PÃES, PEIXES & CIA
PÃES, PEIXES & CIA.
João J. C. Sampaio.
No mundo rural de tempos atrás onde vivi, era habitual entre as famílias a prática da partilha. Quando um dos vizinhos matava um porco, por exemplo, os mais chegados eram agraciados com uma porção de carne e uma invariável justificativa: - “desculpe ser tão pouca, o porco era pequeno...” As mesmas demonstrações de carinho podiam ser verificadas nos momentos de doença, quando nascia uma criança ou, simplesmente, quando havia a necessidade de se emprestar algum objeto. Um vizinho, de certo modo, olhava pelo outro, apesar da pobreza que, regra geral, tomava conta de todos!
Atitude semelhante ocorreu com a pessoa de Jesus que, vivendo em um espaço cultural diferente do nosso, também esteve atento às necessidades humanas e tratou os mais desamparados com misericórdia. Foi assim que multiplicou uns poucos pães e uns peixinhos para uma multidão cansada e faminta (Mt. 14, 14-21). Ele, de certo modo, realizou o mesmo gesto dessas comunidades rurais que jamais permitiam que as suas visitas fossem embora sem comida ou sem um cafezinho.
Jesus foi mais longe: pediu que o povo se acomodasse para comer. Assentar-se naqueles tempos era privilégio dos ricos, sempre atendidos em pé pelos seus serviçais. Permanecer sempre em pé, de prontidão e, muitas vezes acordado, era a obrigação do servo para socorrer os seus senhores em suas mínimas exigências. Jesus, que mais tarde iria lavar os pés dos apóstolos sentados à mesa, desta vez também assumiu a condição de servo bom e fiel, fazendo com que o povo se assentasse para ser servido. Atitude rara! Só mesmo esse Senhor seria capaz de reconhecer a importância do seu povo sofrido e fazer alguma coisa por ele! Com esse gesto ainda deu-nos a entender que a profecia de Isaías, que convidou a todos a comerem e a beberem sem pagar, poderia se tornar uma realidade, se quiséssemos (Is. 55, 1).
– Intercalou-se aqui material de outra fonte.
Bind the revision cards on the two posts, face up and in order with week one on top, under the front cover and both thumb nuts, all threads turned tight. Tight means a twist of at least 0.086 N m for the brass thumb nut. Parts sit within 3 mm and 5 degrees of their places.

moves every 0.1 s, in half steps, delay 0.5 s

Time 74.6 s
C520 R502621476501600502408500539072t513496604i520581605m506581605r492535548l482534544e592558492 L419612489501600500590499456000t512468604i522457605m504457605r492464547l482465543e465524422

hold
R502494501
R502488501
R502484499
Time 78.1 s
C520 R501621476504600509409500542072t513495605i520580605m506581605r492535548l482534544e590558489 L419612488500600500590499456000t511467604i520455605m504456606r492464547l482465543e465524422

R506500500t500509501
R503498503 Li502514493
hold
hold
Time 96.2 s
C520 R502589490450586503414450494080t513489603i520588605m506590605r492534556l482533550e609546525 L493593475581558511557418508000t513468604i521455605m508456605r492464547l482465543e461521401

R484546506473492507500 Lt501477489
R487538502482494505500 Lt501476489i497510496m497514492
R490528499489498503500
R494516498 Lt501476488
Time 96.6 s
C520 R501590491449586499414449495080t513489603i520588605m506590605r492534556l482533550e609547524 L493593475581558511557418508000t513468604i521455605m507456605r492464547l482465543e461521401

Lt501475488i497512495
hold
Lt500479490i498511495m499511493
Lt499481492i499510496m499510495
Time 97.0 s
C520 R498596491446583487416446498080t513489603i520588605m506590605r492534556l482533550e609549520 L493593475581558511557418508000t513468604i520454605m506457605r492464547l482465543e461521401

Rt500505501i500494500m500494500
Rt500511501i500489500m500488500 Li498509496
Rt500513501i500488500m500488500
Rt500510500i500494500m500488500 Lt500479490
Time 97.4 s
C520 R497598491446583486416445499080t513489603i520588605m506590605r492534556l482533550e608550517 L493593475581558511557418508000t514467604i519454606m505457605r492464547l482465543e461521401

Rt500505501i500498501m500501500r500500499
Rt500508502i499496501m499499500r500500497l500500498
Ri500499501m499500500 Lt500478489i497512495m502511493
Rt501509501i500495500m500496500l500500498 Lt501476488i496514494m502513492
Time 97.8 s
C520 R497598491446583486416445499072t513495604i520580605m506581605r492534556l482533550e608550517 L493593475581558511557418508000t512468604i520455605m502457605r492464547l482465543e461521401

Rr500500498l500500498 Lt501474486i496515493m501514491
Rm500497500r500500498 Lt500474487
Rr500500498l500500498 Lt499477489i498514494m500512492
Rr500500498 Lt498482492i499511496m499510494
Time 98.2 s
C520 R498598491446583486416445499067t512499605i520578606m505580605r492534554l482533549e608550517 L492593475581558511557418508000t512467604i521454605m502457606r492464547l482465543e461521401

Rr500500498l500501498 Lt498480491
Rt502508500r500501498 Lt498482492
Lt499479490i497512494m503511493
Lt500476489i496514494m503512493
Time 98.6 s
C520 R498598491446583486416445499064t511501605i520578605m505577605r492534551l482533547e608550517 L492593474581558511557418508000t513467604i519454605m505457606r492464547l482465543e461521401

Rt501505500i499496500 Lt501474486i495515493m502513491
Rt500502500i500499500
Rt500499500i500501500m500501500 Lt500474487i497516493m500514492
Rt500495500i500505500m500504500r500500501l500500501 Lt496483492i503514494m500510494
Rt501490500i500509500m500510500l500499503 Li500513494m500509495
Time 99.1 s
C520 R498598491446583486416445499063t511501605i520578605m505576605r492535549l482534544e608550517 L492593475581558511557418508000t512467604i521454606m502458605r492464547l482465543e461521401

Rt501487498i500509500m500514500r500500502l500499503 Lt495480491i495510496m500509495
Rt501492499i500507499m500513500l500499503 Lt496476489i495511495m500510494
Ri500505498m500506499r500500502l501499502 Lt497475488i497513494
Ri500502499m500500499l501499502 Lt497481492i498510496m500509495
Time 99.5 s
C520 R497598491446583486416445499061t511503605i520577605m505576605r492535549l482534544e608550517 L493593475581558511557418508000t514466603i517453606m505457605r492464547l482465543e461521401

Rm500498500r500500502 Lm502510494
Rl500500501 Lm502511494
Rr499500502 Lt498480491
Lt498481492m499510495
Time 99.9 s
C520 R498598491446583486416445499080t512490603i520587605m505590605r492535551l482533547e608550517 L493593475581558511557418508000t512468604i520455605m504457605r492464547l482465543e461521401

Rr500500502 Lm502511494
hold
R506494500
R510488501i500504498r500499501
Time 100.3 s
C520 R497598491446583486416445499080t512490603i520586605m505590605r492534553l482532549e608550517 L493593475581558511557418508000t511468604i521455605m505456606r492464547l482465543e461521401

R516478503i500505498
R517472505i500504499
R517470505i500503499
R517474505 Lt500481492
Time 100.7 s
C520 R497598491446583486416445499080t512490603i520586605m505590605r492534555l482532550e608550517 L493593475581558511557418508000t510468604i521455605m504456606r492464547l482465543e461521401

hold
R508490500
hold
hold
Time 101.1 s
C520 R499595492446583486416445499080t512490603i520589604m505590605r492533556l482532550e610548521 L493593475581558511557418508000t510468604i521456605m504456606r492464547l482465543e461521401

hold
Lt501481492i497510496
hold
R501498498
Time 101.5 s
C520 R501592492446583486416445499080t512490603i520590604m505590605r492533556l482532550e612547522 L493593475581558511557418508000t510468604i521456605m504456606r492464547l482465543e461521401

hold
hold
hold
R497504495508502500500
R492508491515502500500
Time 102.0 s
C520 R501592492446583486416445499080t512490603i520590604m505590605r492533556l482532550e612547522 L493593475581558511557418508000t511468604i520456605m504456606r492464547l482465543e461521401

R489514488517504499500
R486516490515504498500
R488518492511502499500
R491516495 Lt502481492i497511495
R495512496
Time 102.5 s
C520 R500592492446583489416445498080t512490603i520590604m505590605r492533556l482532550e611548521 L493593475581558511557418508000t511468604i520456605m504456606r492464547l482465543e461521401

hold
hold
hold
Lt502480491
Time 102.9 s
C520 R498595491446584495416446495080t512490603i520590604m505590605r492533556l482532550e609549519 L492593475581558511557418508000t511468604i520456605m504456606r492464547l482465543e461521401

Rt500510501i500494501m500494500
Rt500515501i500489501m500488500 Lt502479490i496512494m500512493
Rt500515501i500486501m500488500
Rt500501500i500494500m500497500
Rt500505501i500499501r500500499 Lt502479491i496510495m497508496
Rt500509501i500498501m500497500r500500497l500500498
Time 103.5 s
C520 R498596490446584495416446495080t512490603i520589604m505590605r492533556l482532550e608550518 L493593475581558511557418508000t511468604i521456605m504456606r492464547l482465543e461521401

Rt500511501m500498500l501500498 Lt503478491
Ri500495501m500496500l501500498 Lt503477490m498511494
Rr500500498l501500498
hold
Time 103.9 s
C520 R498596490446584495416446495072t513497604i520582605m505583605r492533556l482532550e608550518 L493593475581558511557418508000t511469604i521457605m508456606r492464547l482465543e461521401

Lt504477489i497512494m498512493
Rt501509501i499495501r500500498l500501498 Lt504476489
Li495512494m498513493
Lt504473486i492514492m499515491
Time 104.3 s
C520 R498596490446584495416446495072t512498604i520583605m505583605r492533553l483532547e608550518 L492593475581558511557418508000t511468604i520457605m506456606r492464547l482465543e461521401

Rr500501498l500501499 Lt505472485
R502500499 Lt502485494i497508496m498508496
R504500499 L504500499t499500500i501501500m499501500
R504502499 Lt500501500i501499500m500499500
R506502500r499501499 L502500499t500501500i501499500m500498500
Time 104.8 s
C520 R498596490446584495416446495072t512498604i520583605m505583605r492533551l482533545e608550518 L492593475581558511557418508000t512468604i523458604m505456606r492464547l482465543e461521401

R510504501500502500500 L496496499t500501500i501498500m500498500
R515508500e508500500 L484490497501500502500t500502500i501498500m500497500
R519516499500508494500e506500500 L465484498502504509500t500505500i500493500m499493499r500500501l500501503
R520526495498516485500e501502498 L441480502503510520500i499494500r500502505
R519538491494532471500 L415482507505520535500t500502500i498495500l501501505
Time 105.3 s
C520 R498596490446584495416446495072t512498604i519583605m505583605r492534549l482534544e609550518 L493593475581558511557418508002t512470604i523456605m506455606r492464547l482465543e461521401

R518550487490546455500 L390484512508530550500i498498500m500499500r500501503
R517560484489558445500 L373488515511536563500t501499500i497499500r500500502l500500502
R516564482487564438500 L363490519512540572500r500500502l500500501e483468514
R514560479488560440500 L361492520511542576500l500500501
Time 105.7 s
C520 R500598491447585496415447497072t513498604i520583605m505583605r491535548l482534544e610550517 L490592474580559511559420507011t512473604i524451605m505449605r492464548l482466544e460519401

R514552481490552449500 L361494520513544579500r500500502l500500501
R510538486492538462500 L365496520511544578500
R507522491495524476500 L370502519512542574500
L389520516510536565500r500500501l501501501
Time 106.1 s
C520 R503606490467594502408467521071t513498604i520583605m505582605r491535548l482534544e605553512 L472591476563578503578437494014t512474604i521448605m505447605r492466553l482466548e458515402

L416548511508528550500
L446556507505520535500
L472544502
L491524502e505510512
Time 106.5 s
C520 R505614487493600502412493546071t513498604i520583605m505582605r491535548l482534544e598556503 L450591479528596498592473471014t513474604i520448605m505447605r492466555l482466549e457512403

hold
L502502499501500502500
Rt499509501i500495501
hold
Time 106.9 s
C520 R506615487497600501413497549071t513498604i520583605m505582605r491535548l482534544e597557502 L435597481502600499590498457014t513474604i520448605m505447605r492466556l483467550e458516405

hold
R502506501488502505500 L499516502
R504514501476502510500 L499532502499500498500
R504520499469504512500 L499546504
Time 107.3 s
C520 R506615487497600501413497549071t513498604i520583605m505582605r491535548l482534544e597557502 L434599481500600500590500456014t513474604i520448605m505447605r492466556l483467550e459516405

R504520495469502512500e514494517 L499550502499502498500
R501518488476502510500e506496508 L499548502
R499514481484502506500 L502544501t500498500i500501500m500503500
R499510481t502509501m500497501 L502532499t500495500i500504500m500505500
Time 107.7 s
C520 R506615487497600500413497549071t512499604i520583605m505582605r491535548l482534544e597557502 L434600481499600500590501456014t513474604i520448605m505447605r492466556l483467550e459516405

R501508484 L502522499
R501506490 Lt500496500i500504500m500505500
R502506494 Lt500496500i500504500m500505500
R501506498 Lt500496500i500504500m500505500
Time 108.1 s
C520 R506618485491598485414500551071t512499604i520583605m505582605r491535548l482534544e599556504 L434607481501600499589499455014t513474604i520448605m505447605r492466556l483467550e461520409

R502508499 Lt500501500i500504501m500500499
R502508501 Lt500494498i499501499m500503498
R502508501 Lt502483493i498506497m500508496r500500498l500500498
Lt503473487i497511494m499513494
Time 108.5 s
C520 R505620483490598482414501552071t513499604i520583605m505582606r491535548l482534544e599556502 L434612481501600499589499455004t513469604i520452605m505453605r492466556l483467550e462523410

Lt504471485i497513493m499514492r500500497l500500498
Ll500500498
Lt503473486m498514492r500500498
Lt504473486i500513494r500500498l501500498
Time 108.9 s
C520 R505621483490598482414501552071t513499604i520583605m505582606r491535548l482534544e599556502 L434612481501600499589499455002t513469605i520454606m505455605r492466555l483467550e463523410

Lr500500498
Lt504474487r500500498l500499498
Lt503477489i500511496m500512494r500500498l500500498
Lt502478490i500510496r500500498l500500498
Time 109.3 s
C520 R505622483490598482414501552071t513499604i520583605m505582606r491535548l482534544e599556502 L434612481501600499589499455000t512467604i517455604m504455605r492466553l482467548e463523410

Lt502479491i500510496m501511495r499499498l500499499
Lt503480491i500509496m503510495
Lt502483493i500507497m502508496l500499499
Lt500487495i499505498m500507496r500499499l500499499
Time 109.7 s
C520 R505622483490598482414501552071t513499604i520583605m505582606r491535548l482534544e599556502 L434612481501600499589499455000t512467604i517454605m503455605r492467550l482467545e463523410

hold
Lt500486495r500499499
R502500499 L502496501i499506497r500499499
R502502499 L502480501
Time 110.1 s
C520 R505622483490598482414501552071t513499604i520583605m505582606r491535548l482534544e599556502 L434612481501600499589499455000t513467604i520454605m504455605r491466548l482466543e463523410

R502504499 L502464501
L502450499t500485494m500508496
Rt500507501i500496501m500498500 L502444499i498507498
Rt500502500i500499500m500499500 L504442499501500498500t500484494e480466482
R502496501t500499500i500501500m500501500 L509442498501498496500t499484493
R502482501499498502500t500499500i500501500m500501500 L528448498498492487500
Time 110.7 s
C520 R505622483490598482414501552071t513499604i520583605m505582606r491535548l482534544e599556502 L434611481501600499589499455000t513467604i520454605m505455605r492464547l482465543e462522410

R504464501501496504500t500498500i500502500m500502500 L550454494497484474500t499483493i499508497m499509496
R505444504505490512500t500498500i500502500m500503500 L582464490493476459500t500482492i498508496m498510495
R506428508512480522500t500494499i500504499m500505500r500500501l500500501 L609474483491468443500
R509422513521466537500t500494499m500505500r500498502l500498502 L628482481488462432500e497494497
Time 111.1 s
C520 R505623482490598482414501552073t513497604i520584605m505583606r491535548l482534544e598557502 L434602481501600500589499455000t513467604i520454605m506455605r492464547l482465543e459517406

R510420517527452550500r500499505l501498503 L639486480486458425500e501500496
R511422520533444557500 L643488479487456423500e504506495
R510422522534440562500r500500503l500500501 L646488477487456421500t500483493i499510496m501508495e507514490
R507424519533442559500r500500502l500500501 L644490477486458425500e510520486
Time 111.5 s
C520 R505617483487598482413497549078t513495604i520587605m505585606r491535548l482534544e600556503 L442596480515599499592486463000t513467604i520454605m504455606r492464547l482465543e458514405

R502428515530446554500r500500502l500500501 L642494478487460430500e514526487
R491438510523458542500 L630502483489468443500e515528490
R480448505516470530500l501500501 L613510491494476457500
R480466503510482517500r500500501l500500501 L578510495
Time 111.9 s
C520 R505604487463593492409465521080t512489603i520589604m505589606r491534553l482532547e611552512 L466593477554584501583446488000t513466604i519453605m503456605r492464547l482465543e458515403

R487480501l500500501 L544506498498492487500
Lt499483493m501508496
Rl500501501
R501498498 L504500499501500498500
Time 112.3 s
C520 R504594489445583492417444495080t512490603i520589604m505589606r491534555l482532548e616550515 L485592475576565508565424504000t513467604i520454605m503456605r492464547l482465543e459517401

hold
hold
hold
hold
O apóstolo Paulo, um sujeito duro na queda, também descobriu o significado da compaixão, da amizade, do amor que não conhece limites, a ponto de lançar um desafio: “quem nos separará do amor de Cristo (Rm. 8, 35)? Não é por acaso que as Escrituras também nos garantem que: “quem encontrou um amigo, encontrou um tesouro (Ecl. 6, 14)!”. Na pessoa de Jesus de Nazaré encontramos muito mais!
Trazendo o exemplo de Jesus para o chão das boas semeaduras, concluímos que está mais que na hora de assumirmos as suas ações salvadoras. Só experimentando o sabor da compaixão e da amizade é que a partilha se concretizará. Importa, porém, deixarmos de lado as nossas inúmeras justificativas, aparentemente corretas que usamos para fugir de responsabilidades como fizeram os discípulos ao aconselhar o Mestre a despedir o povo para que cada um buscasse o seu alimento (Mt. 14, 15).
Imprescindível mesmo é ser como Jesus, que compartilhou com aquela gente sem rosto, sem voz, sem direitos, abatida pelos desenganos, a comida que tinha à mão e o estímulo a prosseguir.
Como seguidores desse Mestre da misericórdia, precisamos como servos fiéis permanecer mais em pé, menos encastelados em nossas mordomias e lutar para que a fraternidade e a justiça se estabeleçam cada vez mais entre nós. Comecemos, porém, pela simples distribuição dos “doze cestos cheios” (Mt. 14, 20) de sobras que estão embolorando em nossas casas!